Trabzonspor camiasının sıkıntısı, zaten küçük işlerle uğraşmak..
Adeta, büyük işlerin emanet edildiği küçük adamların, yüklendikleri sorumluluğu taşıyamayarak altında ezilmeleri gibi..
Ya da, beceriksizlerinin sebebini dışarıda arayarak, başkalarını suçlayarak hedef saptırmaya çalışmaları misali...
Şunun şurasında kongreye 3-4 gün kalmış, halâ, kısır çekişmelerin göstergesi beyanatlar medyada boy gösteriyor.
Gereken transferleri yapamayacakları gün gibi ortada olanlar, utanmasalar, Barcelonalı Ronaldinho’dan da söz edecekler.
Sürekli bir medyada yer alma düşkünlüğü türedi bunlarda.
3-4 günlük ömürleri kalmış, tarihin en kötü yöneticileri, “bu fırsatı gelecek hafta bulamayacağız” diyerek..
Yönetici olarak seçilemeyecekleri apaçık ortada olanlar, “Bir daha ancak sonraki kongre zamanı” diye düşünerek boy boy fotoğrafları ile sahne alıyorlar.
Bu davranışların ne Trabzonspor’a, ne de camiaya en küçük bir yararı yok... Hatta zararı çok...
Bunda Trabzon basınının güçlü olmasının suçu yok mu?
Çok!...
İyi de Trabzon’da Türkiye’nin en güçlü yerel basını var  ise, bu gücün olumlu etki yapması gerekmiyor mu?
Mutlaka!..
Ancak, 7 günlük gazete ve toplamda neredeyse 20 bine yaklaşan bir trajlı yerel basın olmasaydı, acaba Trabzonspor’u istismar ederek, topluma kendilerini göstermeye niyetli olanlar, niyetlerini bu kadar sonuca ulaştırabilirler miydi?
Hayır...
Dolaylı olarak, Trabzon basınının gücü, yükleneceği işin sorumluluğundan bi haber, gömleğin içini dolduramayacakları da, sayfa çokluğundan kamuoyu ile haşır neşir ediyor, tanıtıyor.
“Reklamın iyisi kötüsü olmaz” gibi bir yanlışın içinde olanlarda bu fırsattan istifade ediyorlar.
Ama, Trabzonspor’un böylelerinden
hiç ama hiç istifadesi yok.. Olması da mümkün değil..
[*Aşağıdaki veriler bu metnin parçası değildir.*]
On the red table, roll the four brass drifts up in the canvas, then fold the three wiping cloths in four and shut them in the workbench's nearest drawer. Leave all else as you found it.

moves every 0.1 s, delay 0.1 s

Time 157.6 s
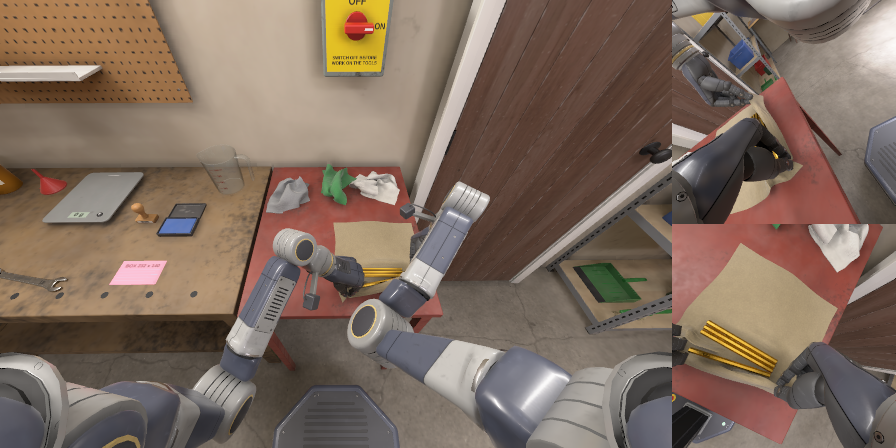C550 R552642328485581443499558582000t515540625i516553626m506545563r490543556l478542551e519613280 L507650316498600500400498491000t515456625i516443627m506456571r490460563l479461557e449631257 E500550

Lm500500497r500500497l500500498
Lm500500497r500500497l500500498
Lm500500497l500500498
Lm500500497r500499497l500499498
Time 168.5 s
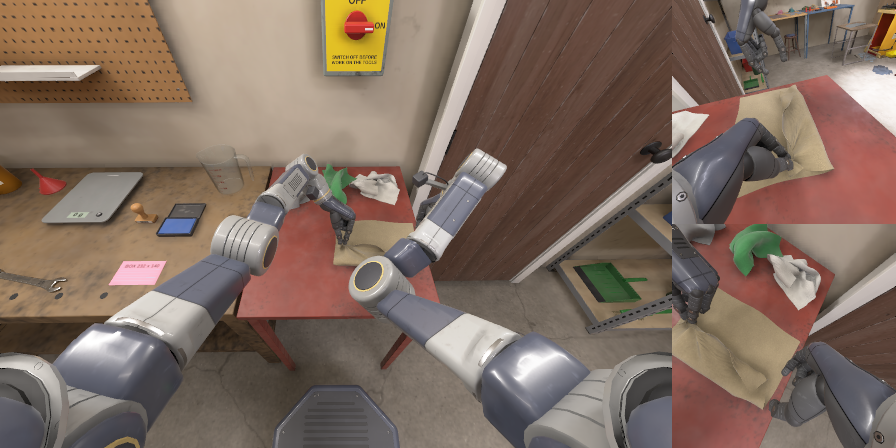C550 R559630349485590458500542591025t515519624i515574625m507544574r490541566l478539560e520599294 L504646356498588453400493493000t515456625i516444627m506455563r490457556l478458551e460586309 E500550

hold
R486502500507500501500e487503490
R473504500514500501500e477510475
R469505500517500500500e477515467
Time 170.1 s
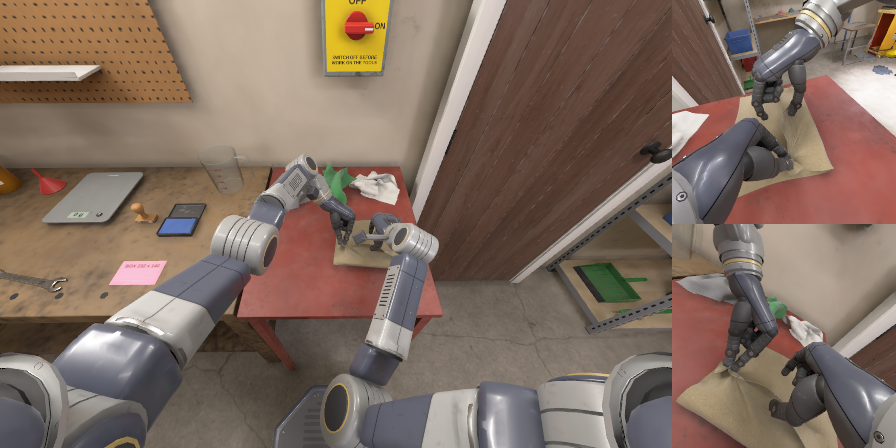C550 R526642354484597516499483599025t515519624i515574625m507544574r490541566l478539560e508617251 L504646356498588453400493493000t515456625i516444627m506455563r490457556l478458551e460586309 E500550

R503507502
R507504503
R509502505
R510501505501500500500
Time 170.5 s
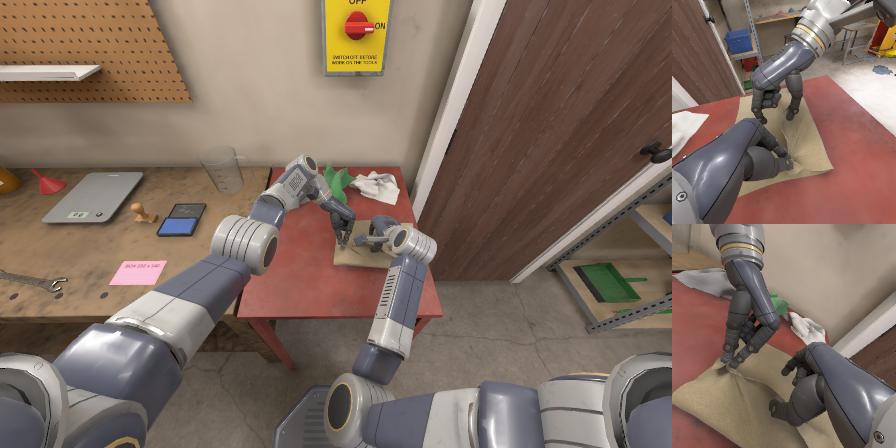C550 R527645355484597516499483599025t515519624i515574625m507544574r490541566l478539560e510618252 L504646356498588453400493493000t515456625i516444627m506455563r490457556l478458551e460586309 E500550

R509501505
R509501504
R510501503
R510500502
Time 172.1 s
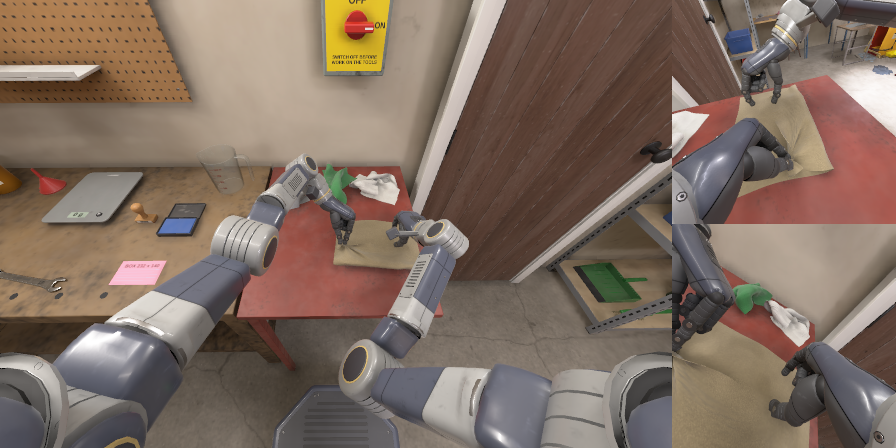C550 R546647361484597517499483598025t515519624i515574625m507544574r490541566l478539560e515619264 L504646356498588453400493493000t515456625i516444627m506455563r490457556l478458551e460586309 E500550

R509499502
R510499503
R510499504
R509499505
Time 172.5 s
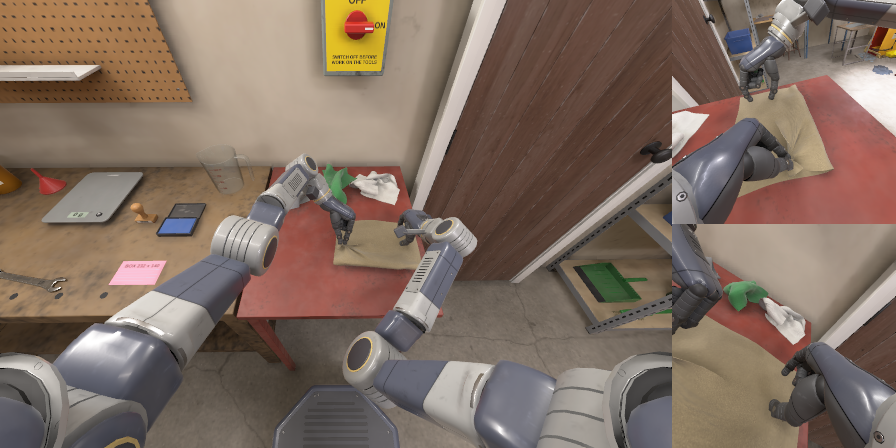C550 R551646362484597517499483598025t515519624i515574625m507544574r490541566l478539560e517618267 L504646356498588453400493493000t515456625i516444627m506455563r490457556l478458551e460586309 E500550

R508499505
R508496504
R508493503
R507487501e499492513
Hani sürekli tekrarlıyoruz ya; ünlü ta-rihçimiz Danışmend, “Büyük fikri küçük kafaya sokma yarabbi” diye...
İşte işin özeti budur.
Fikir büyük, kafa küçük olduktan sonra, değil her hafta, her gün tam sayfa
gazetelerde yer alsanız ne olur, almasanız ne olur?